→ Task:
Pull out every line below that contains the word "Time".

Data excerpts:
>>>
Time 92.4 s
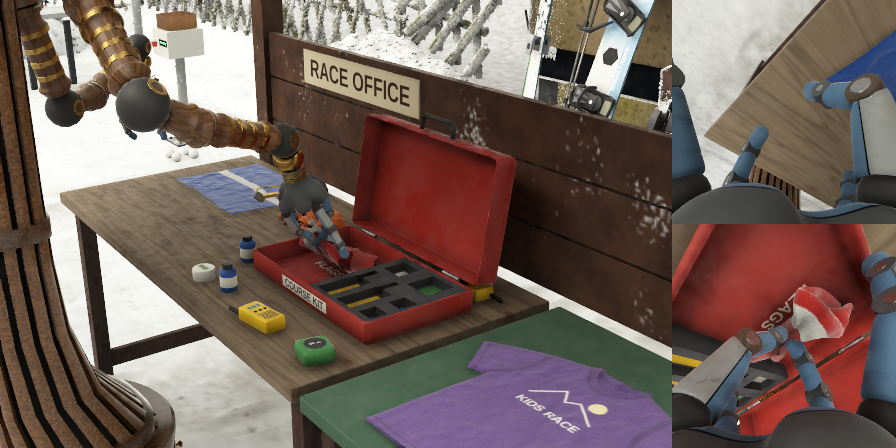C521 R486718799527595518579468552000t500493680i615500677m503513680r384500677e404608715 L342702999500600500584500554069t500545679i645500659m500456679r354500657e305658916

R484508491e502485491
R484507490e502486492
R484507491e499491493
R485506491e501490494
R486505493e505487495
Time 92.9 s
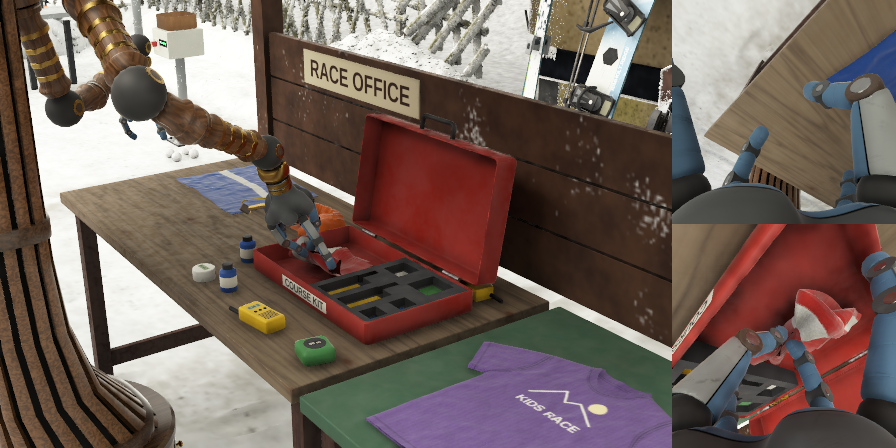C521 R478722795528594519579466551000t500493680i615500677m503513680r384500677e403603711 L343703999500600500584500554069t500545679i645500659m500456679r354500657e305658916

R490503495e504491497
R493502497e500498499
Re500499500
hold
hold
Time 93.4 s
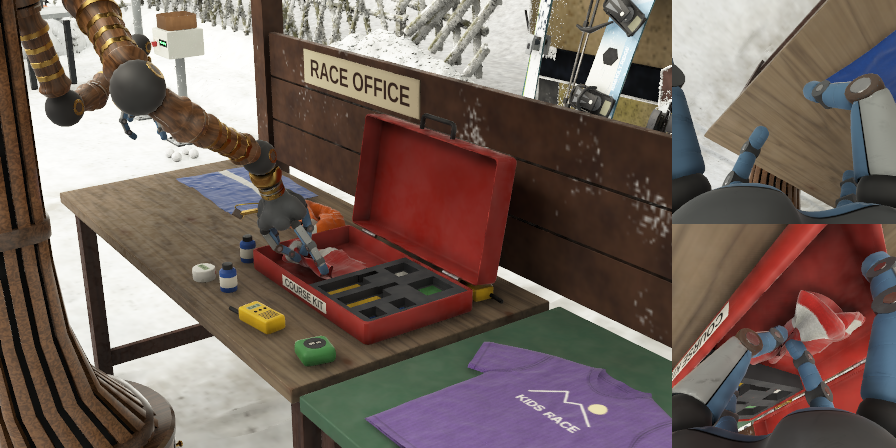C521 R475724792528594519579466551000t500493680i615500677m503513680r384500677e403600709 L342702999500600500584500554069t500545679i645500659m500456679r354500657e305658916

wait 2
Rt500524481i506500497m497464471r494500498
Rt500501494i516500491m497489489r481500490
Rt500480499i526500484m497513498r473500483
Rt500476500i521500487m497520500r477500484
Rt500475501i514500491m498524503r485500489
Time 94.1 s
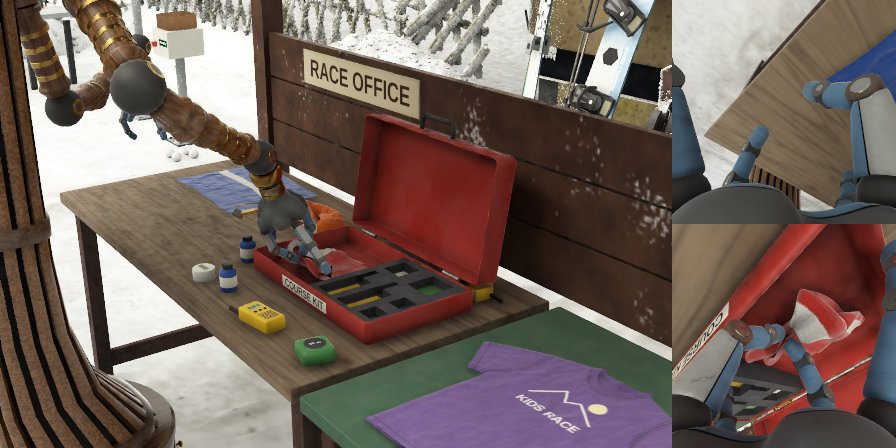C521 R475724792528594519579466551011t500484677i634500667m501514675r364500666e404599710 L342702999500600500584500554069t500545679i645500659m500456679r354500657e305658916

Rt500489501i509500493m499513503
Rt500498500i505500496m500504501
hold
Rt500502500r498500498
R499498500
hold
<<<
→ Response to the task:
Time 92.4 s
Time 92.9 s
Time 93.4 s
Time 94.1 s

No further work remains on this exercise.